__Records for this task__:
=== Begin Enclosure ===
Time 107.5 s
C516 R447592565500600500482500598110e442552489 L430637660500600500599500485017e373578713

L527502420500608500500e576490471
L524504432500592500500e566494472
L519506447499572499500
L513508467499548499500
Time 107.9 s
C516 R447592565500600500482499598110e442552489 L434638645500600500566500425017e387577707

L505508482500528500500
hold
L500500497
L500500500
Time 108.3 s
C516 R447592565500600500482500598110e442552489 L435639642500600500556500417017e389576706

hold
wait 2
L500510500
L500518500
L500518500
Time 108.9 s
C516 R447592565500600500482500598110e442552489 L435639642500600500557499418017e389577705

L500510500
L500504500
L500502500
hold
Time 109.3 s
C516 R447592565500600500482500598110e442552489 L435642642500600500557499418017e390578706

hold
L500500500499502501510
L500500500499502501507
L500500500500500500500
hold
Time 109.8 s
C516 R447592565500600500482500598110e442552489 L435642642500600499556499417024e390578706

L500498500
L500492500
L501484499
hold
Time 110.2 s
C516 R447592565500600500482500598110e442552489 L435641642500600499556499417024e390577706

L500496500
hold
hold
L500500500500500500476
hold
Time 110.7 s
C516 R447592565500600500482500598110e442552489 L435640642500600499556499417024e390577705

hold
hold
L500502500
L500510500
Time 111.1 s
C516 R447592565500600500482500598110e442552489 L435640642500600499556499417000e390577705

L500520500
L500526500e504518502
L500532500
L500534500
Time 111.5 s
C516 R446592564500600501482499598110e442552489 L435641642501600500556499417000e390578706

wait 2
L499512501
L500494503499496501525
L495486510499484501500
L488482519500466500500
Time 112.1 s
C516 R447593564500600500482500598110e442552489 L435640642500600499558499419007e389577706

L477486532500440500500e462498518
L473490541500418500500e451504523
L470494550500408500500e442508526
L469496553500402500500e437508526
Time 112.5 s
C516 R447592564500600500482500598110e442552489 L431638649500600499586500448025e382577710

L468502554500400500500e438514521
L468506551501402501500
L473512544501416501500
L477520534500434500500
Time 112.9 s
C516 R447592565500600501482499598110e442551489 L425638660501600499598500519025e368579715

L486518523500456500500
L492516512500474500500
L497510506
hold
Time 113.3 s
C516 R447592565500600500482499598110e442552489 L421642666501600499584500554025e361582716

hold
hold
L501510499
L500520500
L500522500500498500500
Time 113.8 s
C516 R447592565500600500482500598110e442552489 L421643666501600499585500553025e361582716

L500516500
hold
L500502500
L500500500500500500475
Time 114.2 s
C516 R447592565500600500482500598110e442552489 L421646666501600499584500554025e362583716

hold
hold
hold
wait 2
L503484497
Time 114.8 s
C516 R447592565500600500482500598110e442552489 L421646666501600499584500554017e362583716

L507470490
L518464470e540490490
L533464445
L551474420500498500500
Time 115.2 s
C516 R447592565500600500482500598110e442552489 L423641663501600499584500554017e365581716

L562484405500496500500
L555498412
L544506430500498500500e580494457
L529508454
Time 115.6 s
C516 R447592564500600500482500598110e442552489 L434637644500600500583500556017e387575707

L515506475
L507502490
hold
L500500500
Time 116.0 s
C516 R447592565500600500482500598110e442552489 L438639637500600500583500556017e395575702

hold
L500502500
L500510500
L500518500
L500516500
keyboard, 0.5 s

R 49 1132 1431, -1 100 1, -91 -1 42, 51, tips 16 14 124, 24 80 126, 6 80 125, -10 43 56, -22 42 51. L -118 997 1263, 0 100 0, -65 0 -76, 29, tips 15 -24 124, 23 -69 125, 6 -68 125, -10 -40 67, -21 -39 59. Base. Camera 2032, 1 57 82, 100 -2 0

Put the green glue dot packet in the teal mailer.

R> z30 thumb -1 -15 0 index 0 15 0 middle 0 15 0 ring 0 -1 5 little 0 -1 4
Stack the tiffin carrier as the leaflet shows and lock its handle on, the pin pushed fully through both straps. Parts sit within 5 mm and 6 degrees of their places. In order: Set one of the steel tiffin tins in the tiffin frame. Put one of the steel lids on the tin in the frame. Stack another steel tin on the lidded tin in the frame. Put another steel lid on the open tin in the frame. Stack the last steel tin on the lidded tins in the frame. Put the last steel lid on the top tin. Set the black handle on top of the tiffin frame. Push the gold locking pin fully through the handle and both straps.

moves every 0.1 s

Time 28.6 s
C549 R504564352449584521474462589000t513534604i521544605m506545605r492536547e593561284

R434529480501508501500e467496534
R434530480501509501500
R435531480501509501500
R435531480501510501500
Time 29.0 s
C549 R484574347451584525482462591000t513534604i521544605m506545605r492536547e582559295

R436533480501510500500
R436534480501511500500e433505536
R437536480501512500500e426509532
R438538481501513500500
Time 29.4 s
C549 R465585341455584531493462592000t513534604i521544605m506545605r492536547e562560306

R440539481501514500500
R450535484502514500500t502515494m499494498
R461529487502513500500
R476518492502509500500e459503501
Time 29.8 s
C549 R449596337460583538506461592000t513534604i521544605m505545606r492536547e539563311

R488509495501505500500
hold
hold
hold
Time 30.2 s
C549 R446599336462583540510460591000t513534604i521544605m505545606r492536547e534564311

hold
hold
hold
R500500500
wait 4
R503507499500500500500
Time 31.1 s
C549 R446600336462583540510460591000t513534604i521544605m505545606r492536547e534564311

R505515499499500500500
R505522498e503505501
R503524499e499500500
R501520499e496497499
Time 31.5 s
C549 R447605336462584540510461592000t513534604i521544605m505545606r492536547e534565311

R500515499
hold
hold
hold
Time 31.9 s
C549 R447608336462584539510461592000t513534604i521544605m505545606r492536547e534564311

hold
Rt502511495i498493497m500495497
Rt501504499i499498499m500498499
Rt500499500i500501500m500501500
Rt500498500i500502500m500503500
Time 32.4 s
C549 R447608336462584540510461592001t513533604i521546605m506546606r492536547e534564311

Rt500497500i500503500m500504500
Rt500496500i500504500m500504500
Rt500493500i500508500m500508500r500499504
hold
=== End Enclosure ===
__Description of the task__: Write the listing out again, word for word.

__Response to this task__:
Time 107.5 s
C516 R447592565500600500482500598110e442552489 L430637660500600500599500485017e373578713

L527502420500608500500e576490471
L524504432500592500500e566494472
L519506447499572499500
L513508467499548499500
Time 107.9 s
C516 R447592565500600500482499598110e442552489 L434638645500600500566500425017e387577707

L505508482500528500500
hold
L500500497
L500500500
Time 108.3 s
C516 R447592565500600500482500598110e442552489 L435639642500600500556500417017e389576706

hold
wait 2
L500510500
L500518500
L500518500
Time 108.9 s
C516 R447592565500600500482500598110e442552489 L435639642500600500557499418017e389577705

L500510500
L500504500
L500502500
hold
Time 109.3 s
C516 R447592565500600500482500598110e442552489 L435642642500600500557499418017e390578706

hold
L500500500499502501510
L500500500499502501507
L500500500500500500500
hold
Time 109.8 s
C516 R447592565500600500482500598110e442552489 L435642642500600499556499417024e390578706

L500498500
L500492500
L501484499
hold
Time 110.2 s
C516 R447592565500600500482500598110e442552489 L435641642500600499556499417024e390577706

L500496500
hold
hold
L500500500500500500476
hold
Time 110.7 s
C516 R447592565500600500482500598110e442552489 L435640642500600499556499417024e390577705

hold
hold
L500502500
L500510500
Time 111.1 s
C516 R447592565500600500482500598110e442552489 L435640642500600499556499417000e390577705

L500520500
L500526500e504518502
L500532500
L500534500
Time 111.5 s
C516 R446592564500600501482499598110e442552489 L435641642501600500556499417000e390578706

wait 2
L499512501
L500494503499496501525
L495486510499484501500
L488482519500466500500
Time 112.1 s
C516 R447593564500600500482500598110e442552489 L435640642500600499558499419007e389577706

L477486532500440500500e462498518
L473490541500418500500e451504523
L470494550500408500500e442508526
L469496553500402500500e437508526
Time 112.5 s
C516 R447592564500600500482500598110e442552489 L431638649500600499586500448025e382577710

L468502554500400500500e438514521
L468506551501402501500
L473512544501416501500
L477520534500434500500
Time 112.9 s
C516 R447592565500600501482499598110e442551489 L425638660501600499598500519025e368579715

L486518523500456500500
L492516512500474500500
L497510506
hold
Time 113.3 s
C516 R447592565500600500482499598110e442552489 L421642666501600499584500554025e361582716

hold
hold
L501510499
L500520500
L500522500500498500500
Time 113.8 s
C516 R447592565500600500482500598110e442552489 L421643666501600499585500553025e361582716

L500516500
hold
L500502500
L500500500500500500475
Time 114.2 s
C516 R447592565500600500482500598110e442552489 L421646666501600499584500554025e362583716

hold
hold
hold
wait 2
L503484497
Time 114.8 s
C516 R447592565500600500482500598110e442552489 L421646666501600499584500554017e362583716

L507470490
L518464470e540490490
L533464445
L551474420500498500500
Time 115.2 s
C516 R447592565500600500482500598110e442552489 L423641663501600499584500554017e365581716

L562484405500496500500
L555498412
L544506430500498500500e580494457
L529508454
Time 115.6 s
C516 R447592564500600500482500598110e442552489 L434637644500600500583500556017e387575707

L515506475
L507502490
hold
L500500500
Time 116.0 s
C516 R447592565500600500482500598110e442552489 L438639637500600500583500556017e395575702

hold
L500502500
L500510500
L500518500
L500516500
keyboard, 0.5 s

R 49 1132 1431, -1 100 1, -91 -1 42, 51, tips 16 14 124, 24 80 126, 6 80 125, -10 43 56, -22 42 51. L -118 997 1263, 0 100 0, -65 0 -76, 29, tips 15 -24 124, 23 -69 125, 6 -68 125, -10 -40 67, -21 -39 59. Base. Camera 2032, 1 57 82, 100 -2 0

Put the green glue dot packet in the teal mailer.

R> z30 thumb -1 -15 0 index 0 15 0 middle 0 15 0 ring 0 -1 5 little 0 -1 4
Stack the tiffin carrier as the leaflet shows and lock its handle on, the pin pushed fully through both straps. Parts sit within 5 mm and 6 degrees of their places. In order: Set one of the steel tiffin tins in the tiffin frame. Put one of the steel lids on the tin in the frame. Stack another steel tin on the lidded tin in the frame. Put another steel lid on the open tin in the frame. Stack the last steel tin on the lidded tins in the frame. Put the last steel lid on the top tin. Set the black handle on top of the tiffin frame. Push the gold locking pin fully through the handle and both straps.

moves every 0.1 s

Time 28.6 s
C549 R504564352449584521474462589000t513534604i521544605m506545605r492536547e593561284

R434529480501508501500e467496534
R434530480501509501500
R435531480501509501500
R435531480501510501500
Time 29.0 s
C549 R484574347451584525482462591000t513534604i521544605m506545605r492536547e582559295

R436533480501510500500
R436534480501511500500e433505536
R437536480501512500500e426509532
R438538481501513500500
Time 29.4 s
C549 R465585341455584531493462592000t513534604i521544605m506545605r492536547e562560306

R440539481501514500500
R450535484502514500500t502515494m499494498
R461529487502513500500
R476518492502509500500e459503501
Time 29.8 s
C549 R449596337460583538506461592000t513534604i521544605m505545606r492536547e539563311

R488509495501505500500
hold
hold
hold
Time 30.2 s
C549 R446599336462583540510460591000t513534604i521544605m505545606r492536547e534564311

hold
hold
hold
R500500500
wait 4
R503507499500500500500
Time 31.1 s
C549 R446600336462583540510460591000t513534604i521544605m505545606r492536547e534564311

R505515499499500500500
R505522498e503505501
R503524499e499500500
R501520499e496497499
Time 31.5 s
C549 R447605336462584540510461592000t513534604i521544605m505545606r492536547e534565311

R500515499
hold
hold
hold
Time 31.9 s
C549 R447608336462584539510461592000t513534604i521544605m505545606r492536547e534564311

hold
Rt502511495i498493497m500495497
Rt501504499i499498499m500498499
Rt500499500i500501500m500501500
Rt500498500i500502500m500503500
Time 32.4 s
C549 R447608336462584540510461592001t513533604i521546605m506546606r492536547e534564311

Rt500497500i500503500m500504500
Rt500496500i500504500m500504500
Rt500493500i500508500m500508500r500499504
hold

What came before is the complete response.